Food was scarce, but Nura was able to use her magic to snare a half-dozen wild pigs. The shadow dragon ate these only at her urging, as he was so obsessed with his mission he thought little of his own needs.

On the third day, in the quiet hour before midnight when even the nightbirds and nocturnal beasts seem to melt away, they descended near the keep of the Knights of Takhisis.

The moonlight showed that the place was well guarded. Knights patrolled the barren, hardscrabble ground where the keep was wedged into the base of the Dargaards. A Dark Knight sorcerer was stationed on a crenelated portion between two archers, and there were certainly other guards whom they could not spot.

“You are right. It should not be difficult at all, master.” Nura stood back from the keep, arranging her scant clothes and fussing with her hair—the way she’d seen human women do in every town she’d visited. When she was certain her looks would please the men, she nodded to the dragon. “Ready, master.”

The naga gazed rapturously at the shadow dragon as her master drew a symbol in the ground with a shadowy talon. It was part of a spell it had learned from one of its first minions, a sorcerer who did not take to its scales as easily as Dhamon and who died when the dragon tried to force its magic. There were words to the enchantment, but the shadow dragon simply chanted them in its head, thought of Nura and their magical link, and slowly folded in on itself.

As the spell took effect, the dragon began to deflate, became flat, like a piece of cloth cut from the night sky. Then the strange cloth shaped itself and flowed like oil, running across the ground until it brushed Nura’s heel.

As the spell finished, the dragon became Nura’s shadow, moving alongside her unnoticed as she approached the gate. The guards stopped her, of course, but they were not overly alarmed, as she made it clear to them she was alone and carried no weapons. The mage on the parapet could find nothing untoward about her. The dragon’s magic blocked the humans’ pathetic attempts to scry beyond her Ergothian facade.

She was ushered in to see the commander, whose name she’d learned from the Knight of Neraka she’d caught days ago. She was announced as a comely gift from a local warlord. Her sexy appearance had been enhanced with a suggestive spell for good measure. She was taken to the commander’s chambers. There she silently killed him, minutes after the door closed—and minutes after the shadow dragon wormed from the man’s mind how to slip into the vaults below.

It was almost too easy. On another night, Nura might have tripped a glyph or other magical alarm just so she could have the fun of battling some of the keep’s forces, but fun would have to wait for a more propitious time. Tonight it was important to get what they came for and leave without incident.

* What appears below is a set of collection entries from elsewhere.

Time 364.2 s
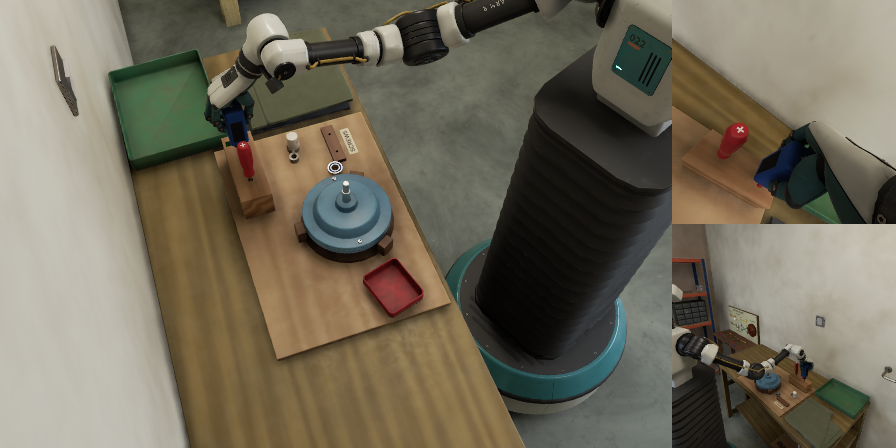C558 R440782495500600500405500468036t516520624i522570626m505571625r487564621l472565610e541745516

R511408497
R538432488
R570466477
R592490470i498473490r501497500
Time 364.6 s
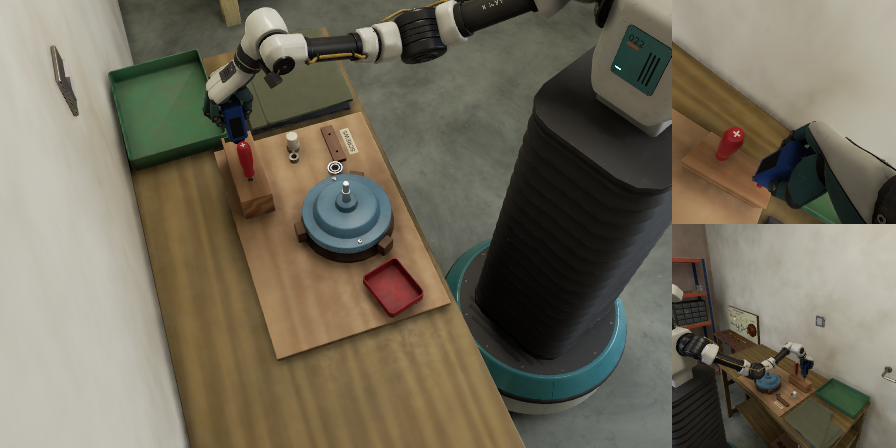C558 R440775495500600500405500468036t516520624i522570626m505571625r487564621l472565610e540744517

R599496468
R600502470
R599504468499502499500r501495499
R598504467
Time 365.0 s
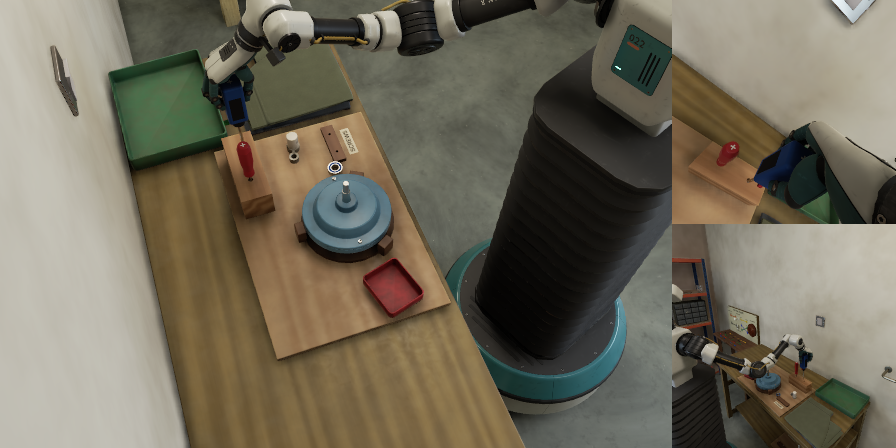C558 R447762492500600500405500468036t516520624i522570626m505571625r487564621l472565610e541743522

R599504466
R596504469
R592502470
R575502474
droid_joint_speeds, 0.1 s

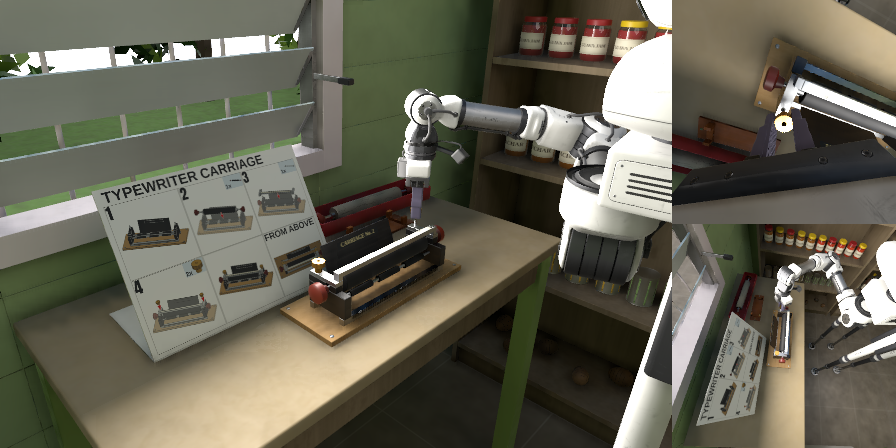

She gathered the pick of the lot, concentrating on those items that were small and concentrated in energy and felt to her touch to have the most arcane magic in them. Mostly these were rings and other bits of jewelry that she could fasten to herself. She found an exquisite leather backpack—itself cleverly enchanted—and filled it with magical goblets and daggers, one of which contained a spell that burned her fingers; collars and a stunted candle holder; boxes of incense and small vials filled with swirling multicolored oils. She and her shadow passed over items overly large or with too little enchantment to be of value.

They left without ceremony. Nura called upon a simple spell of her own to transport her and her shadow dozens of yards safely away from the keep. Nura was so giddy from her unusual escapade with the shadow dragon, that she vowed to find another such stronghold as soon as possible to share another shadow spell.

“And Dhamon Grimwulf thought he was such a good thief!” she exclaimed, as she climbed upon the shadow dragon’s back and gripped his neck.

“Dhamon must be kept safe,” the shadow dragon reminded her, as he leapt into the night sky and headed back to his new lair. “He is searching for us even now, Nura Bint-Drax. Find him first and make sure no harm comes to him. Indeed every day I feel more strongly that he is the one. He is my last chance.”